Ружья у Решетниковых сперва не было. Рыли они волчьи ямы и ставили петли на зайцев. Егор тот, когда был помоложе, даже на медведя ходил. С рогатиной. Раньше здесь много медведей было.
О Егоре я тебе такой случай расскажу. Заехал однажды к нам сюда купчишка один из Ушаково. Ходок у него был, что надо. И рысак не рысак. Катит веселенький такой, видать, на взводе. Навстречу Егор с тестем топают.
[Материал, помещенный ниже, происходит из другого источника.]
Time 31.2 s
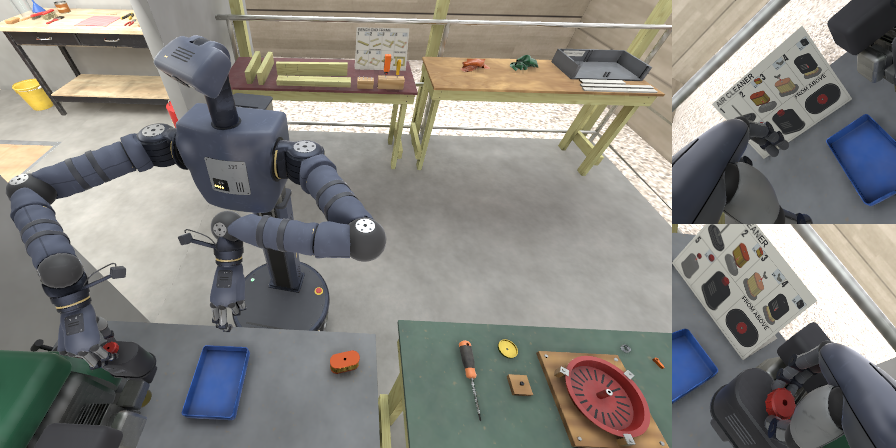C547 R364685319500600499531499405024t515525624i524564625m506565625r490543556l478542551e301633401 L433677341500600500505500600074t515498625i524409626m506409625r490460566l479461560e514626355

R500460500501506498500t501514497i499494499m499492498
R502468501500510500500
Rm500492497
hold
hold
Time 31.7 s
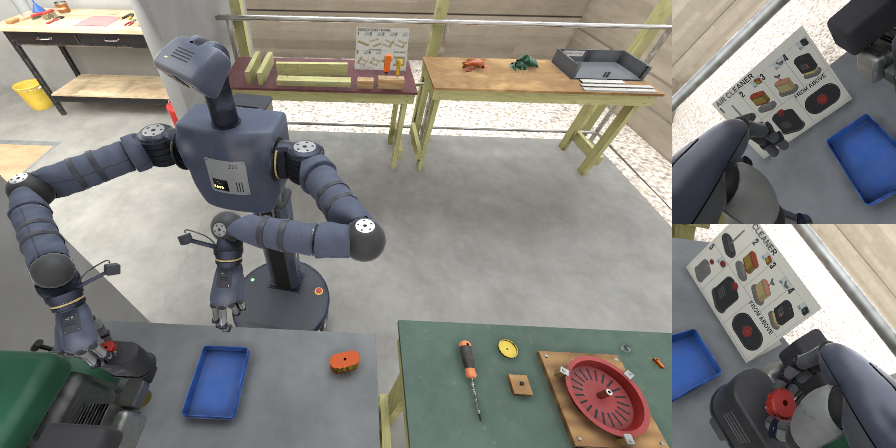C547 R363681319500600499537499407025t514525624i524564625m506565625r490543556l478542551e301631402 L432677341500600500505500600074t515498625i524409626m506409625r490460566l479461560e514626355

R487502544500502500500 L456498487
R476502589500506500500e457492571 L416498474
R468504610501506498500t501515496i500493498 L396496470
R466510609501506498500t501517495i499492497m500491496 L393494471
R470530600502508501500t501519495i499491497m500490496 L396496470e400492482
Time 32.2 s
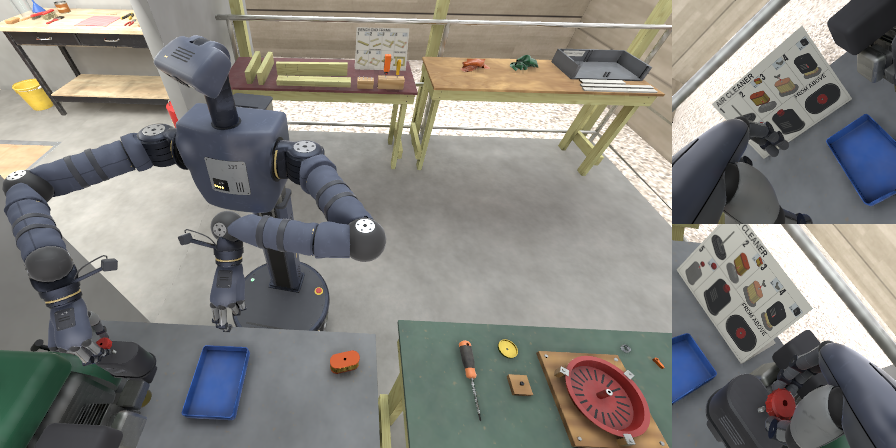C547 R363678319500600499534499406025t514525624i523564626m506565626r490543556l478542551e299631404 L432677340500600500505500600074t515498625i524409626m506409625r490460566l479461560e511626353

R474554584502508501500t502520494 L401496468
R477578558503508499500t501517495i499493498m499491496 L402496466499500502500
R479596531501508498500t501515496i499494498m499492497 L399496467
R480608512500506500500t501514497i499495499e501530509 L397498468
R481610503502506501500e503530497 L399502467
Поравнялся купчишка — и хвать ни с того ни с сего Егорова тестя за длинную бороду. И скоко-то проволок за собой. Остановился у мостка через овражек. Закуривает. Довольнешенек. Егор подошел и, ни слова не говоря, — бац его по морде. Купчишка аж завыл, как бабы по покойнику. Вот удар был!
И погиб Егор тоже, не приведи бог, как. В крещенские морозы дело было. Пошел он в лес. Незадолго перед тем как раз ружьишко купил. С ружьем, но без собаки. Собака его околела с чего-то. Ушел и нету. Нету и нету. Жена базлает день и ночь. Неласковый мужик был, но ведь кормилец все ж таки. И тогда Дмитрий пошел на розыски. Отца он нашел в полуверсте от дома. Мертвого. В снегу застыл. Коленки к животу подогнуты. И туловище тоже скрючило. Согревался, наверное. Варежка левой руки вся изодрана. А сама рука изжевана. Почти что и не было ее, руки-то. И ну весь в крови. В верстах двух от него, у бурелома, мертвый медведь лежал. Тут же и ружьишко валялось. Грудь у медведя прострелена, а брюхо кинжалом исколото. Видно, Егор ранил медведя-то, а когда тот наплыл, сунул ему левую руку в пасть. А правой бил кинжалом. Судя по следу, сперва шел он. И покачивался, как пьяный. А потом упал и полз скоко-то.
Дмитрий больше в мать пошел, та у них шибко компанейская баба была. И обличьем Дмитрий тоже в мать был, что те кудри, что те выправка и все во внешности в лучшем виде. Горяч, может быть, излишне — это уж от батьки. Чуть что, бывало, и уже суровеют и брови, и губы. Даже морщины и те менялись, хи-хи… злыми становились.
Жили Решетниковы наискосок от нас. Я говорю об избе моего отца. Сейчас-то уж тех изб нет и в помине. Почти рядышком жили, а не сдружился я сперва с Дмитрием. Я очень смирным был. А тот совсем другой. Дружба ребятишек и парней часто бывает неравной — один подчиняет другого. Что-то навроде вожака. Замечал, поди? А я, скажу тебе, при всем этом, был страшно самолюбивым мальчишкой. Щас даже диву даюсь. В общем, дружба у нас сперва не получалась. Парни побаивались его, а вот девки — нет. Идет, бывало, посреди улицы, нарастопашку, покачивается и грудь колесом. Глядишь, то ворота где-то скрипнут — потребовалось, вишь ли, позарез какой-нибудь Манечке по воду сходить. То окошко раскроется — это другой, вишь ли, душновато стало.